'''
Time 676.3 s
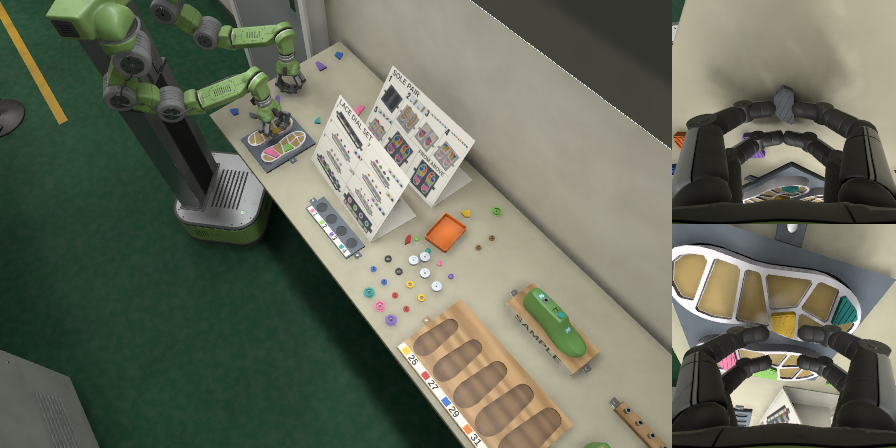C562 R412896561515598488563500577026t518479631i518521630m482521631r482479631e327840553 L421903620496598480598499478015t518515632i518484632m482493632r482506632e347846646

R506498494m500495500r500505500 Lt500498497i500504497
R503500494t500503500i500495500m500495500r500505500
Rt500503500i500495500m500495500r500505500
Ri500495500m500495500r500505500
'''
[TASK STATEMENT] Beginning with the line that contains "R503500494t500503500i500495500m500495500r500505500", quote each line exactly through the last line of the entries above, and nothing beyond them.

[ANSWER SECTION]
R503500494t500503500i500495500m500495500r500505500
Rt500503500i500495500m500495500r500505500
Ri500495500m500495500r500505500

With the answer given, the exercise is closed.